Acknowledging the horrendous nature of the murder, Public Defender Randy Rosenbaum reminded the judge that Ci had no criminal history whatsoever and was in the United States legally from China to further his education.

“What we have here is a good person who has done something horrible,” Rosenbaum argued, saying he was unable to answer why the student with a promising future would throw it all away.

But he told Ladd facts about Ci to try to show her another side of the convicted killer. Those included that Ci had been raised by a “demanding” father and an “abusive” stepmother, causing him to suffer from what a psychiatrist labeled an “attachment disorder.”
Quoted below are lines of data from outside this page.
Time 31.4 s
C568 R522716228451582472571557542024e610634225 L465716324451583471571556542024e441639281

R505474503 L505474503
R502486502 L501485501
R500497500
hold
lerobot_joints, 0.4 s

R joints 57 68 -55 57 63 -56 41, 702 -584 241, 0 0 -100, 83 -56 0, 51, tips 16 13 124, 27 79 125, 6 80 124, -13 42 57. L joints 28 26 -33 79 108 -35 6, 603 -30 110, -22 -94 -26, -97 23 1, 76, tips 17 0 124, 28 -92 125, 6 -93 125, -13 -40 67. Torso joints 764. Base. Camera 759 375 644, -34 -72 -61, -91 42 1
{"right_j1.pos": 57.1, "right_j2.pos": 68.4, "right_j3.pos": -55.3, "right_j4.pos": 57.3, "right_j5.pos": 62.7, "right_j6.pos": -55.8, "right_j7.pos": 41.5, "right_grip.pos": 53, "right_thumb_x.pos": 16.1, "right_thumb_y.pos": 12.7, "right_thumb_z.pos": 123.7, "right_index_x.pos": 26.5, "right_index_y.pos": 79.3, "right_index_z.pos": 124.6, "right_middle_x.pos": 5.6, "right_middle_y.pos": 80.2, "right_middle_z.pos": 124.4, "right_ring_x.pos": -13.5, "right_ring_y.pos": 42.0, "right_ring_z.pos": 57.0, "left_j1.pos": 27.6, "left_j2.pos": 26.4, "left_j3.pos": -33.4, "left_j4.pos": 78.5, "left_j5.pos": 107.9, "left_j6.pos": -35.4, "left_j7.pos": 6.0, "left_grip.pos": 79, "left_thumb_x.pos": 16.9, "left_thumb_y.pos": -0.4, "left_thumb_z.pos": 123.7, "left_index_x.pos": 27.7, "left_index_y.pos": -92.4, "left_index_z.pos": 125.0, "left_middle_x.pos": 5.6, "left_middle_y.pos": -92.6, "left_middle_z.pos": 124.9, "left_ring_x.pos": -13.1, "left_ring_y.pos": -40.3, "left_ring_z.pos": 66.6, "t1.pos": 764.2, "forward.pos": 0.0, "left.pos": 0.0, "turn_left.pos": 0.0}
Friends described Ci as “shy but kind” and helpful to others. They were shocked at the news and called his actions “totally out of character,” Rosenbaum said.

Ci, who took medication for depression, had recently suffered a major setback in his mathematics research that meant “his dissertation work was falling apart after six or seven years.”

And when Miss Huang decided to end their relationship in early September, Rosenbaum said, Ci “wasn’t taking it well because she was getting over it quicker.”

Ci will have to serve 100 percent of his sentence in an Illinois prison, then faces deportation when it’s complete.